Well, someone wrote it, right? That means I can modify it I thought and I’ve started project exploring. I quickly found another file machine.go.rl which also started as a Golang file but soon on line 23 starts some weird (at that point of time) statement

%%{
machine rfc3164;

include common "common.rl";

# unsigned alphabet
alphtype uint8;

action mark {
	m.pb = m.p
}

OK, it’s definitely not a Golang code. We have some directives rounded by %%{ and }%% and lines started with %%. I’ve seen such brackets for the first time.

Let’s try to find any mentions in this project which is using this *.rl file. A-ha, there is a makefile in this project, which refers to the file.

#bla-bla-bla
RAGEL := ragel -I common

#bla-bla-bla

rfc3164/machine.go: rfc3164/machine.go.rl common/common.rl

rfc3164/machine.go:
	$(RAGEL) -Z -G2 -e -o $@ $<
	@sed -i '/^\/\/line/d' $@
	$(MAKE) file=$@ snake2camel

Who? Ragel?

What the hell are you?

Ragel

Actually, Ragel is a really cool tool and a special language. It allows you to quickly define a state machine which converts incoming data into a well-defined structure. It’s almost like regexp but clearer and simpler.

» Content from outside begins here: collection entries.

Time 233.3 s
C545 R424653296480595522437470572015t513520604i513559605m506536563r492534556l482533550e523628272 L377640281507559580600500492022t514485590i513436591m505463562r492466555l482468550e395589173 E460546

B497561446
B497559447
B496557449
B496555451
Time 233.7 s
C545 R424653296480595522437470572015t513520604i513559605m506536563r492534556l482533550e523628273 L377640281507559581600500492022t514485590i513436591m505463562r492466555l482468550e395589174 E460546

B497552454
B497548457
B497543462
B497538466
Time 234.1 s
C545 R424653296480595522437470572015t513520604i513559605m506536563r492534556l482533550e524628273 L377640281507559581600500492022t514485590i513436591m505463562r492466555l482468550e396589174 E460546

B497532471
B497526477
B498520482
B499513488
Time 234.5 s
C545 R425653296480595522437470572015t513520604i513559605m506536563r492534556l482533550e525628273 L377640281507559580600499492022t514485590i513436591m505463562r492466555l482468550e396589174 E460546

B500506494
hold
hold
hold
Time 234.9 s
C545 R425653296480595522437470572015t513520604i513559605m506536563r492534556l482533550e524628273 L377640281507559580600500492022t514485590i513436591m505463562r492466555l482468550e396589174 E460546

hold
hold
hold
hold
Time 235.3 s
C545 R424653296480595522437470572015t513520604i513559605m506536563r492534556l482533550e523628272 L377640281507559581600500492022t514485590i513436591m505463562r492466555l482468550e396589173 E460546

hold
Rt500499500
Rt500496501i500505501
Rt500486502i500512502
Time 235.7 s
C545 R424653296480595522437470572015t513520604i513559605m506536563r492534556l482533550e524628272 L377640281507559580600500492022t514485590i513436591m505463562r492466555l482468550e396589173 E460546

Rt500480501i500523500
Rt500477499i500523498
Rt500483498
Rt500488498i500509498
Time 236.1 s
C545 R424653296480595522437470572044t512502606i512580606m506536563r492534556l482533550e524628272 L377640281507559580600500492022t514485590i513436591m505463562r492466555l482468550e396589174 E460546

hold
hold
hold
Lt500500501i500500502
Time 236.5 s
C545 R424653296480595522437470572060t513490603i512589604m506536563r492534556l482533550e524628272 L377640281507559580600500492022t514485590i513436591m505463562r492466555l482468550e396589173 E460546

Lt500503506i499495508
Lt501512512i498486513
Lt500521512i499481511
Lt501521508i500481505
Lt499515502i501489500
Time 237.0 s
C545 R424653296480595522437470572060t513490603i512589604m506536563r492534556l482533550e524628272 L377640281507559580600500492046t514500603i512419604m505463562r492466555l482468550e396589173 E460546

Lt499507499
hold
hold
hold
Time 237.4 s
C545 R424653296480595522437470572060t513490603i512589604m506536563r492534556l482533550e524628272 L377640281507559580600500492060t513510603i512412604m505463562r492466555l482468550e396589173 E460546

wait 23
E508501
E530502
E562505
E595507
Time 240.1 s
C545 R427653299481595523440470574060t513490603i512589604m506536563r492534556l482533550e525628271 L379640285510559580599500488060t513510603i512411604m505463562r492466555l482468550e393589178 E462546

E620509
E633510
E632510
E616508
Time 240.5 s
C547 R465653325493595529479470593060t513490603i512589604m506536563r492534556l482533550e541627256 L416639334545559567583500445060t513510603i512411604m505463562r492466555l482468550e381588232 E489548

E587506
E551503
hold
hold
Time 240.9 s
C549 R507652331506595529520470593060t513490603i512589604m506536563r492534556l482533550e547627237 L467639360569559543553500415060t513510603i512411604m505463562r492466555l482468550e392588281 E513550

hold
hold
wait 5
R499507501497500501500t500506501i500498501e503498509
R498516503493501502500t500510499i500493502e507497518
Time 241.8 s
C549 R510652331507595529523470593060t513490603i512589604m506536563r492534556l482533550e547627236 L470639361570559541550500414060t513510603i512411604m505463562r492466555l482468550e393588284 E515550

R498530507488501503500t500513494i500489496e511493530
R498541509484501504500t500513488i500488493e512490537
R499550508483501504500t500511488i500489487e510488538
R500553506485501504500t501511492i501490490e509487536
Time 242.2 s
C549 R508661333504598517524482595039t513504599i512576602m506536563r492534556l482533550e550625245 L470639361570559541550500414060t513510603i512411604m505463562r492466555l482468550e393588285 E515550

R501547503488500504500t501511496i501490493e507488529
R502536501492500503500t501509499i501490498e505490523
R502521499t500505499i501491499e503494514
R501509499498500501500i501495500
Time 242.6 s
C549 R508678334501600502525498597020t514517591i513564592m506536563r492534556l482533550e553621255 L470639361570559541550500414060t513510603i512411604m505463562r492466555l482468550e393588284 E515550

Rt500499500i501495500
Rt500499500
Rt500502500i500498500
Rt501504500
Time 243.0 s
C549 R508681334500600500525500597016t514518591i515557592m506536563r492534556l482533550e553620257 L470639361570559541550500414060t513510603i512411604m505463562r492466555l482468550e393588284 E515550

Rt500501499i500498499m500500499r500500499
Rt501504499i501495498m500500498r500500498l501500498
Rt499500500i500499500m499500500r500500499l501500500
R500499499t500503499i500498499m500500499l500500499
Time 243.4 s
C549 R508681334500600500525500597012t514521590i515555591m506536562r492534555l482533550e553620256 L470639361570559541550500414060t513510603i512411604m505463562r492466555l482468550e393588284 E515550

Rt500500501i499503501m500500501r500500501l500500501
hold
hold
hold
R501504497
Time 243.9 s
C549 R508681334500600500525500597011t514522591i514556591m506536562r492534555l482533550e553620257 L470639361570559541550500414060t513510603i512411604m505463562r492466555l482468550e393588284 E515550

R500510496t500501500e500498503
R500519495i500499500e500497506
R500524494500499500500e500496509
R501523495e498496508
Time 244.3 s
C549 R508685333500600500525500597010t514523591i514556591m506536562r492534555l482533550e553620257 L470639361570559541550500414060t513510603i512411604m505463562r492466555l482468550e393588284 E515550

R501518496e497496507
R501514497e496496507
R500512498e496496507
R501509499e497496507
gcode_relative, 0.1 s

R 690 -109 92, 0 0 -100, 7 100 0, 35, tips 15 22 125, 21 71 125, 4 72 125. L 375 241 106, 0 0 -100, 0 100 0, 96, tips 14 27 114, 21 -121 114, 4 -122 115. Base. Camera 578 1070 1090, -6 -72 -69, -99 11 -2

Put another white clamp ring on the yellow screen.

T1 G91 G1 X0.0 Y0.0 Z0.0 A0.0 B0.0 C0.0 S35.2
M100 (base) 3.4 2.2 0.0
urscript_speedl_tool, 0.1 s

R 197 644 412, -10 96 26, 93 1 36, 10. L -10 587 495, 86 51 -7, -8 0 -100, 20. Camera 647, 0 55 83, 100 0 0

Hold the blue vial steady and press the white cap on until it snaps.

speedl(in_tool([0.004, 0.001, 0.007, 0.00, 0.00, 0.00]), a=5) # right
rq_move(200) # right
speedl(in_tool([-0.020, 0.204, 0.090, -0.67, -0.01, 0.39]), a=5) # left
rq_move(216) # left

What kind of task is Ragel good for?

It’s a list from Ragel’s homepage3:

  • Writing robust protocol implementations.
  • Parsing data formats.
  • Lexical analysis of programming languages.
  • Validating user input.

I rarely implement any protocols or make lexical analysis, so let’s see how we can parse user input, for example, phone number.

Ragen in action

What we’ll do parse?

First of all we have to define a phone format itself. Say, it will be

+1 (NPA) NXX-XXXX

where:

  • + and 1 is an optional part, i.e. any phone can start with +1, 1, or it can be without international code.
  • NPA is an area code within a range of 200..999.
  • NXX-XXXX is a subscriber number, range for N is [2-9], for X is [0-9].
  • All brackets, spaces and hyphens are optional.

More details about the format on Wikipedia.

With that said, allowable phones are:

+1 (555) 2334567
+1(555)2334567
+1   (555)           2334567
+1 (555) 233-4567
+1   (555)   233-45-67
+1   (555)   233           45-67
+1(555)233-4567
+15552334567
+1-555-233-4567
1 (555) 2334567
1(555)2334567
1   (555)           2334567
1 (555) 233-4567
1   (555)   233-45-67
1   (555)   233           45-67
1(555)233-4567
15552334567
(555) 233-4567
(555)233-4567
5552334567
555-233-4567
    555     233     45    67

For numbers without international code, it will be set as 1 by default.

Phone structure

Next, we need a structure which will store our parsed data. The structure will be filled during the parse process.

type Phone struct{
  IntCode   string
  AreaCode  string
  Number    string
}

I wouldn’t argue how it is better to store phone numbers as int or as a string, it’s no matter in our case.

Unit tests

Working with code generators more and more I can say that unit-tests are a significant part of the development. They validate generated code and produce the result we expect. In most of my cases it is faster to write such tests rather than trying to debug generated code manually. Also, small changes in the generator input can drastically change and output.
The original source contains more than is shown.